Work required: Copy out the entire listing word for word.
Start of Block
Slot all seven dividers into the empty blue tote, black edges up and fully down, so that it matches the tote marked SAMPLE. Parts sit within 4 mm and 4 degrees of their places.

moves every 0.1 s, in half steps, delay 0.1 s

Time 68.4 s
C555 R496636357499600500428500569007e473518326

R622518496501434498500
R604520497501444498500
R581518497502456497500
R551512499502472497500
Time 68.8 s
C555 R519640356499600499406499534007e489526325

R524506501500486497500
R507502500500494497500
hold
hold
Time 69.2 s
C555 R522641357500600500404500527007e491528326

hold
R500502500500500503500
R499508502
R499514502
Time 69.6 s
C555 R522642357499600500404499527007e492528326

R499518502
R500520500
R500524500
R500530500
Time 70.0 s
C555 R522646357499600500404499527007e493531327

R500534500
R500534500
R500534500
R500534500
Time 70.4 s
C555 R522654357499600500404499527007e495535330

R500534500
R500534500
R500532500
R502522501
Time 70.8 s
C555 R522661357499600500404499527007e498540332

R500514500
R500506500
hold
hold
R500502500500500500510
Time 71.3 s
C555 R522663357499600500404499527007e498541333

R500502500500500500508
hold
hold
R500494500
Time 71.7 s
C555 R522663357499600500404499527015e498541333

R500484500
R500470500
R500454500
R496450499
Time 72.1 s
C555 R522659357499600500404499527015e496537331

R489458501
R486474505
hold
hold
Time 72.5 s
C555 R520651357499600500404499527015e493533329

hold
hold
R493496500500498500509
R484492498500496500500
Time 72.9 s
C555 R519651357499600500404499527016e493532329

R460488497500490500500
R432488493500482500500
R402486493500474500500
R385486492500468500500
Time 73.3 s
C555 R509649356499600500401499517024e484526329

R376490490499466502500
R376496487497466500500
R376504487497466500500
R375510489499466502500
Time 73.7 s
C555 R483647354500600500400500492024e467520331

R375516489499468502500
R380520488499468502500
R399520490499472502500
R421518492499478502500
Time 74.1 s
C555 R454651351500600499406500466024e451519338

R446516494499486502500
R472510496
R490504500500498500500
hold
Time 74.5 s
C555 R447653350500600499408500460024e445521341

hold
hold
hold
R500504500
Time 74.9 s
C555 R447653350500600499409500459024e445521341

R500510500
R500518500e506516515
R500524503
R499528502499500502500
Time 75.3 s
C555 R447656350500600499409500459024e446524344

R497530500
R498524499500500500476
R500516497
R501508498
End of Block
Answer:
Slot all seven dividers into the empty blue tote, black edges up and fully down, so that it matches the tote marked SAMPLE. Parts sit within 4 mm and 4 degrees of their places.

moves every 0.1 s, in half steps, delay 0.1 s

Time 68.4 s
C555 R496636357499600500428500569007e473518326

R622518496501434498500
R604520497501444498500
R581518497502456497500
R551512499502472497500
Time 68.8 s
C555 R519640356499600499406499534007e489526325

R524506501500486497500
R507502500500494497500
hold
hold
Time 69.2 s
C555 R522641357500600500404500527007e491528326

hold
R500502500500500503500
R499508502
R499514502
Time 69.6 s
C555 R522642357499600500404499527007e492528326

R499518502
R500520500
R500524500
R500530500
Time 70.0 s
C555 R522646357499600500404499527007e493531327

R500534500
R500534500
R500534500
R500534500
Time 70.4 s
C555 R522654357499600500404499527007e495535330

R500534500
R500534500
R500532500
R502522501
Time 70.8 s
C555 R522661357499600500404499527007e498540332

R500514500
R500506500
hold
hold
R500502500500500500510
Time 71.3 s
C555 R522663357499600500404499527007e498541333

R500502500500500500508
hold
hold
R500494500
Time 71.7 s
C555 R522663357499600500404499527015e498541333

R500484500
R500470500
R500454500
R496450499
Time 72.1 s
C555 R522659357499600500404499527015e496537331

R489458501
R486474505
hold
hold
Time 72.5 s
C555 R520651357499600500404499527015e493533329

hold
hold
R493496500500498500509
R484492498500496500500
Time 72.9 s
C555 R519651357499600500404499527016e493532329

R460488497500490500500
R432488493500482500500
R402486493500474500500
R385486492500468500500
Time 73.3 s
C555 R509649356499600500401499517024e484526329

R376490490499466502500
R376496487497466500500
R376504487497466500500
R375510489499466502500
Time 73.7 s
C555 R483647354500600500400500492024e467520331

R375516489499468502500
R380520488499468502500
R399520490499472502500
R421518492499478502500
Time 74.1 s
C555 R454651351500600499406500466024e451519338

R446516494499486502500
R472510496
R490504500500498500500
hold
Time 74.5 s
C555 R447653350500600499408500460024e445521341

hold
hold
hold
R500504500
Time 74.9 s
C555 R447653350500600499409500459024e445521341

R500510500
R500518500e506516515
R500524503
R499528502499500502500
Time 75.3 s
C555 R447656350500600499409500459024e446524344

R497530500
R498524499500500500476
R500516497
R501508498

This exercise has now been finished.